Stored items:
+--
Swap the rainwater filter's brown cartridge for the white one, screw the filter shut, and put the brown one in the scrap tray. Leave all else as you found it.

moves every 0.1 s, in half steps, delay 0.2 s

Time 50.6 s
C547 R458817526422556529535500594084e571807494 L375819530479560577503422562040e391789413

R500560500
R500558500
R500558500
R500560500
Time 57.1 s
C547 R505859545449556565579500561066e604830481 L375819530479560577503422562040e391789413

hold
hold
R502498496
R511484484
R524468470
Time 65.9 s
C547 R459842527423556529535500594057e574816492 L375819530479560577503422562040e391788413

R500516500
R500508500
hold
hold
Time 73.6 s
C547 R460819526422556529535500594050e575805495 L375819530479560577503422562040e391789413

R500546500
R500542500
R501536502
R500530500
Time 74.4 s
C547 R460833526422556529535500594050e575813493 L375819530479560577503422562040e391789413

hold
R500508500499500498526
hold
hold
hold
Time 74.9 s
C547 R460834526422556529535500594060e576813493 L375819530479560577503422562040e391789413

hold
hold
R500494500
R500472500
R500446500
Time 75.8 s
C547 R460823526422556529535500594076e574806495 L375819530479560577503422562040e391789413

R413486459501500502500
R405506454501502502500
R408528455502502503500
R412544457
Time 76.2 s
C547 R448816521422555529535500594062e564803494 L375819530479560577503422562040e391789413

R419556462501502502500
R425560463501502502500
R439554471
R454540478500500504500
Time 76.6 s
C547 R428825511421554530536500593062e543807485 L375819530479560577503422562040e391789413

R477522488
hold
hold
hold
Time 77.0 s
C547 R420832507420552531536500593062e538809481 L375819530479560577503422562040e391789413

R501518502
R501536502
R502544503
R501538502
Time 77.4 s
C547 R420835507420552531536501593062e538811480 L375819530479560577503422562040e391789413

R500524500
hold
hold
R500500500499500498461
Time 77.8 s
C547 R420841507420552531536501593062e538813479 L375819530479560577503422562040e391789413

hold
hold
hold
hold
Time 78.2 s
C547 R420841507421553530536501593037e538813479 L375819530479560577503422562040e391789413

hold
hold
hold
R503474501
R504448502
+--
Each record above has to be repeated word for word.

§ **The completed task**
Swap the rainwater filter's brown cartridge for the white one, screw the filter shut, and put the brown one in the scrap tray. Leave all else as you found it.

moves every 0.1 s, in half steps, delay 0.2 s

Time 50.6 s
C547 R458817526422556529535500594084e571807494 L375819530479560577503422562040e391789413

R500560500
R500558500
R500558500
R500560500
Time 57.1 s
C547 R505859545449556565579500561066e604830481 L375819530479560577503422562040e391789413

hold
hold
R502498496
R511484484
R524468470
Time 65.9 s
C547 R459842527423556529535500594057e574816492 L375819530479560577503422562040e391788413

R500516500
R500508500
hold
hold
Time 73.6 s
C547 R460819526422556529535500594050e575805495 L375819530479560577503422562040e391789413

R500546500
R500542500
R501536502
R500530500
Time 74.4 s
C547 R460833526422556529535500594050e575813493 L375819530479560577503422562040e391789413

hold
R500508500499500498526
hold
hold
hold
Time 74.9 s
C547 R460834526422556529535500594060e576813493 L375819530479560577503422562040e391789413

hold
hold
R500494500
R500472500
R500446500
Time 75.8 s
C547 R460823526422556529535500594076e574806495 L375819530479560577503422562040e391789413

R413486459501500502500
R405506454501502502500
R408528455502502503500
R412544457
Time 76.2 s
C547 R448816521422555529535500594062e564803494 L375819530479560577503422562040e391789413

R419556462501502502500
R425560463501502502500
R439554471
R454540478500500504500
Time 76.6 s
C547 R428825511421554530536500593062e543807485 L375819530479560577503422562040e391789413

R477522488
hold
hold
hold
Time 77.0 s
C547 R420832507420552531536500593062e538809481 L375819530479560577503422562040e391789413

R501518502
R501536502
R502544503
R501538502
Time 77.4 s
C547 R420835507420552531536501593062e538811480 L375819530479560577503422562040e391789413

R500524500
hold
hold
R500500500499500498461
Time 77.8 s
C547 R420841507420552531536501593062e538813479 L375819530479560577503422562040e391789413

hold
hold
hold
hold
Time 78.2 s
C547 R420841507421553530536501593037e538813479 L375819530479560577503422562040e391789413

hold
hold
hold
R503474501
R504448502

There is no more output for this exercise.